Challenge 2: Assistant Resource Management
Vapi's assistant objects persist indefinitely, so we implemented lifecycle management to prevent resource leaks:
// Cleanup assistants after call completion
const deleteAssistantAfterCall = async () => {
if (assistantId && !isAssistantDeleted) {
try {
await deleteAssistant(assistantId);
setIsAssistantDeleted(true);
setAssistantId('');
} catch (error) {
console.error("Error deleting assistant:", error);
}
}
};
// Ensure cleanup on component unmount
useEffect(() => {
return () => {
deleteAssistantAfterCall();
};
}, []);
This ensures we don't accumulate orphaned resources over time.
Challenge 3: Topic Customization
To create a more usable prompt system, we built a templating engine for customizing conversation topics:
// API endpoint for customizing topics based on user inputs
export default async function handler(req: NextApiRequest, res: NextApiResponse) {
const { originalTopic, originalFirstMessage, requiredFields } = req.body;
const prompt = `You are an AI assistant helping to customize a call topic and first message. Given the original topic, first message, and user inputs, incorporate the inputs naturally into both the topic and the first message. Maintain the original intent and tone.

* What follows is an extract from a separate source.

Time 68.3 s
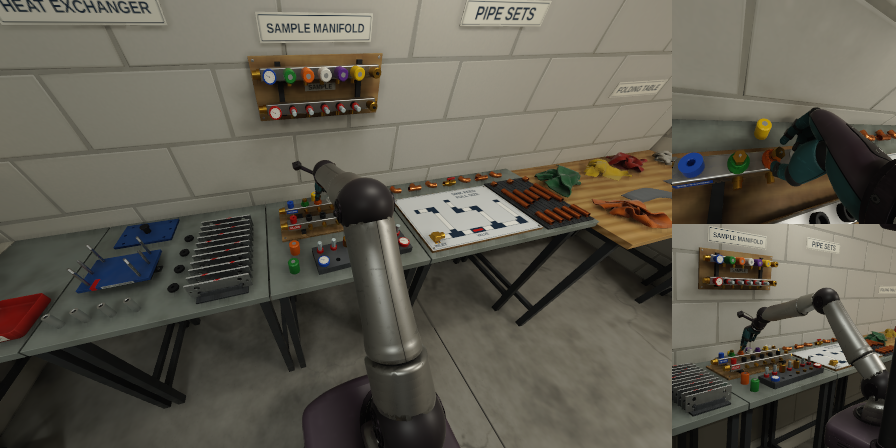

Original Topic: "${originalTopic}"
Original First Message: "${originalFirstMessage}"
User Inputs:
${Object.entries(requiredFields).map(([key, value]) => `${key}: ${value}`).join('\n')}`;
// Call to LLM API to generate customized content
const customizedContent = await generateCustomContent(prompt);
res.status(200).json({
customizedTopic: customizedContent.topic,
customizedFirstMessage: customizedContent.firstMessage
});
}
This allows users to create reusable templates with variable fields for faster call configuration.
Results and Impact
HiHey.ai represents a significant advancement in AI-powered communication tools:
- Technical Achievement: Successfully integrated cutting-edge AI models with telephony infrastructure
- User Experience: Created an intuitive interface for a complex technical process
- Business Model: Developed a sustainable subscription approach with tiered pricing
- Extensibility: Built a platform that can adapt to new AI models and voice technologies
The project demonstrates how modern web technologies can be combined with AI APIs to create practical applications that solve real-world problems.
Key Learnings
- Async Process Management: Building interfaces for time-delayed processes (like phone calls) requires careful state management and user feedback
- AI Safety Controls: Proactive content filtering is essential for responsible AI deployment
- Voice UX Design: Voice interfaces have unique design considerations beyond typical visual UX patterns
- API Integration Balance: Working with multiple AI service providers requires thoughtful abstraction and fallback mechanisms
- Progressive Enhancement: Starting with a simple interface and adding complexity only when needed creates a better user experience
Future Directions
While the current implementation of HiHey.ai demonstrates the core concept, several enhancements are planned:
- CRM Integration: Connect with popular CRM systems to log calls and outcomes
- Call Scheduling: Allow users to schedule calls for future times
- Multi-language Support: Expand beyond English to support global conversations
- Custom Voice Training: Enable users to create voices that match their own speaking style
- Multi-party Calls: Support conference calls with multiple participants
These enhancements will further solidify HiHey.ai's position as a versatile communication tool for individuals and businesses alike.
HiHey.ai showcases the transformative potential of combining modern web technologies with conversational AI. By delegating routine or challenging phone calls to an AI assistant, users can overcome communication barriers and reclaim valuable time while still maintaining meaningful connections.